Bonnie Naradzay’s manuscript will be published this year by Slant Books.  For years, she has led weekly poetry sessions at homeless shelters and a retirement community.  Poems, three of which have been nominated for Pushcarts, have appeared in AGNI, New Letters, RHINO, Tampa Review, EPOCH, Dappled Things, and other places.

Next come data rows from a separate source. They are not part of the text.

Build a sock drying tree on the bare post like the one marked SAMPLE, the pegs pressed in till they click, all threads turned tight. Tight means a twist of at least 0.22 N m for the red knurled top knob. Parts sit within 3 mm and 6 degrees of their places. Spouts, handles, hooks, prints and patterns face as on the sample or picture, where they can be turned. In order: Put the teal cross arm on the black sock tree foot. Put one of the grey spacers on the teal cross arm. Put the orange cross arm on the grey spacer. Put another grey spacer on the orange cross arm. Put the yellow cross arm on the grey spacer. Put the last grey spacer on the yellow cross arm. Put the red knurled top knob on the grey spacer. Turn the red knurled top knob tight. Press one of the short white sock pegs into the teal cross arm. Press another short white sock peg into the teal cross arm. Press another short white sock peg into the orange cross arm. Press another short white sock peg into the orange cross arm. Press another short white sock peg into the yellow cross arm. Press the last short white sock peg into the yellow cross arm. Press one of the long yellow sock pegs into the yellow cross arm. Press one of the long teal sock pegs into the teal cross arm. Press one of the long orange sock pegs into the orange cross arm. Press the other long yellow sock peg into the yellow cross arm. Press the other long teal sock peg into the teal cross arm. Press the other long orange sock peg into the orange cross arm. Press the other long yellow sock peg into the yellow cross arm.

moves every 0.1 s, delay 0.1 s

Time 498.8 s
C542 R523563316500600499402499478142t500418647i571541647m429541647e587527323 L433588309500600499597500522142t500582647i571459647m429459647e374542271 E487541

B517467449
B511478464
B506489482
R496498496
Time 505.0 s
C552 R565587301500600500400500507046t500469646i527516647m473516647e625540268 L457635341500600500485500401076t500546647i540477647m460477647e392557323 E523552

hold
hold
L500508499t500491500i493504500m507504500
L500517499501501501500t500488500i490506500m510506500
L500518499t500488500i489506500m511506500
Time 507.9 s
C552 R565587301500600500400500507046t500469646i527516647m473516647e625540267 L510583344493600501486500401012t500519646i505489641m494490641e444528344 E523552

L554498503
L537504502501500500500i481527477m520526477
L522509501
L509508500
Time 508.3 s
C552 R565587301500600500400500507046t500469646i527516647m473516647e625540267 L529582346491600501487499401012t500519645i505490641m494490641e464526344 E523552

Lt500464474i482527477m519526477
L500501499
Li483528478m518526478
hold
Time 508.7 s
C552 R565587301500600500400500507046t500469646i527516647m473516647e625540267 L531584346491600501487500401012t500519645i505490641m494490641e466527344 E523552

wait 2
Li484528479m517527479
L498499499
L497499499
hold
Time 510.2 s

While at Harvard she was in Robert Lowell’s class on “The King James Bible as English Literature.” In 2010 she was awarded the University of New Orleans Poetry Prize – a month’s stay in Northern Italy – in the South Tyrol castle of Ezra Pound’s daughter Mary.  There, Bonnie had tea with Mary, hiked the Dolomites, and read drafts of Pound’s translations. 

Friday, February 28, 2025

NOW THERE IS NOTHING NEW

by Eric Nicholson


Keir Starmer has announced that Britain will “fight for peace in Europe” with a generational increase in defence spending paid for by slashing the foreign aid budget. The move, just two days before the prime minister is due to meet Donald Trump, raised immediate concerns that he was pandering to the US president, and fury from aid groups that say it could cost lives in countries that rely on UK support. —The Guardian, February 25, 2025


Now there is nothing new,

The Minister of Fear has spoken,

We are vulnerable, we must meet force with force

And station Destroyers on the Thames.

Now there is nothing new,

We stand naked on the beaches, in the fields, in the hills

As icy gusts of fear whip across the seas.


Now there is nothing new.

Footsoldiers and tanks must protect our shores,

Drones and jets must command our air space,

Battle ships defend our coastline.


Now there is nothing new.  

Factories must go into overdrive,

Re-armament is good for Growth,

Our conveyor belts must convey security,

Fear must be assembled night and day.


Now there is nothing new.

Office windows must be blacked out,

Street lights switched off,

The London Underground prepared.


Now there is nothing new.

Rule Britannia.

Let the younger generation 

Fight the good fight,

MAD is might is right:

Now there is nothing new.



Eric Nicholson is a retired art teacher residing in the UK. He remembers protesting as a member of Campaign for Nuclear Disarmament in his younger years. He does not often write political poetry but in today's climate finds it difficult not to.